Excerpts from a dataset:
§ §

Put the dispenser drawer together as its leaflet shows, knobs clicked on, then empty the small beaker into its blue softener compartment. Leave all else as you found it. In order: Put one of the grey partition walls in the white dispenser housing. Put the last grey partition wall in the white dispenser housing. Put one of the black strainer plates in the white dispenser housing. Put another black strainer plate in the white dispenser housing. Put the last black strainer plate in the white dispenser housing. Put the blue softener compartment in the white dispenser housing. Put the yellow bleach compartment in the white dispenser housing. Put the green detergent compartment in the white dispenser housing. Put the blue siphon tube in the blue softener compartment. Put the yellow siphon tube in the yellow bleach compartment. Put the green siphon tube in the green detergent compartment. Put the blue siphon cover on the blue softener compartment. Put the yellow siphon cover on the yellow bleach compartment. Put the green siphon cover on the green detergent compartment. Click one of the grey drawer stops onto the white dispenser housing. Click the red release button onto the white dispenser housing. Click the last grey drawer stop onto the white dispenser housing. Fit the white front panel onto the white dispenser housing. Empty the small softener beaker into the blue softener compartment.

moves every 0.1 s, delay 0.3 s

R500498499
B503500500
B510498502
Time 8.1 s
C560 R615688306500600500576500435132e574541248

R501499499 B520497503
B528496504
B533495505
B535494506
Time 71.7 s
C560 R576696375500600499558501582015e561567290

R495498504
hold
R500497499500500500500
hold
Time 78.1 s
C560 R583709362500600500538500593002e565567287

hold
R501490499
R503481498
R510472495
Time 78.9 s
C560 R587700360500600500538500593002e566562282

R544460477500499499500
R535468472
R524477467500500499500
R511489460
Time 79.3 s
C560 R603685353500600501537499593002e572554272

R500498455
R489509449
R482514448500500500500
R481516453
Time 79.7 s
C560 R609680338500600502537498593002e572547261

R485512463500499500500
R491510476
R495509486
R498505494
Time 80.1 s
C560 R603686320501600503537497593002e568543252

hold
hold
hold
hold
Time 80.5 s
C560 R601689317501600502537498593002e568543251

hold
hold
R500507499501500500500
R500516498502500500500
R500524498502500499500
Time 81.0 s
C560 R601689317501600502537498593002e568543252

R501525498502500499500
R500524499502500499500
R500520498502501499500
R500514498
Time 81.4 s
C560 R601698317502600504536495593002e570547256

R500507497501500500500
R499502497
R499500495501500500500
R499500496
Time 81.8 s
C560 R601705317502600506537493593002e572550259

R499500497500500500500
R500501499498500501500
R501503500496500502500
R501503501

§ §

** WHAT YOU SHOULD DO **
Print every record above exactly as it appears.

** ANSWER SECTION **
Put the dispenser drawer together as its leaflet shows, knobs clicked on, then empty the small beaker into its blue softener compartment. Leave all else as you found it. In order: Put one of the grey partition walls in the white dispenser housing. Put the last grey partition wall in the white dispenser housing. Put one of the black strainer plates in the white dispenser housing. Put another black strainer plate in the white dispenser housing. Put the last black strainer plate in the white dispenser housing. Put the blue softener compartment in the white dispenser housing. Put the yellow bleach compartment in the white dispenser housing. Put the green detergent compartment in the white dispenser housing. Put the blue siphon tube in the blue softener compartment. Put the yellow siphon tube in the yellow bleach compartment. Put the green siphon tube in the green detergent compartment. Put the blue siphon cover on the blue softener compartment. Put the yellow siphon cover on the yellow bleach compartment. Put the green siphon cover on the green detergent compartment. Click one of the grey drawer stops onto the white dispenser housing. Click the red release button onto the white dispenser housing. Click the last grey drawer stop onto the white dispenser housing. Fit the white front panel onto the white dispenser housing. Empty the small softener beaker into the blue softener compartment.

moves every 0.1 s, delay 0.3 s

R500498499
B503500500
B510498502
Time 8.1 s
C560 R615688306500600500576500435132e574541248

R501499499 B520497503
B528496504
B533495505
B535494506
Time 71.7 s
C560 R576696375500600499558501582015e561567290

R495498504
hold
R500497499500500500500
hold
Time 78.1 s
C560 R583709362500600500538500593002e565567287

hold
R501490499
R503481498
R510472495
Time 78.9 s
C560 R587700360500600500538500593002e566562282

R544460477500499499500
R535468472
R524477467500500499500
R511489460
Time 79.3 s
C560 R603685353500600501537499593002e572554272

R500498455
R489509449
R482514448500500500500
R481516453
Time 79.7 s
C560 R609680338500600502537498593002e572547261

R485512463500499500500
R491510476
R495509486
R498505494
Time 80.1 s
C560 R603686320501600503537497593002e568543252

hold
hold
hold
hold
Time 80.5 s
C560 R601689317501600502537498593002e568543251

hold
hold
R500507499501500500500
R500516498502500500500
R500524498502500499500
Time 81.0 s
C560 R601689317501600502537498593002e568543252

R501525498502500499500
R500524499502500499500
R500520498502501499500
R500514498
Time 81.4 s
C560 R601698317502600504536495593002e570547256

R500507497501500500500
R499502497
R499500495501500500500
R499500496
Time 81.8 s
C560 R601705317502600506537493593002e572550259

R499500497500500500500
R500501499498500501500
R501503500496500502500
R501503501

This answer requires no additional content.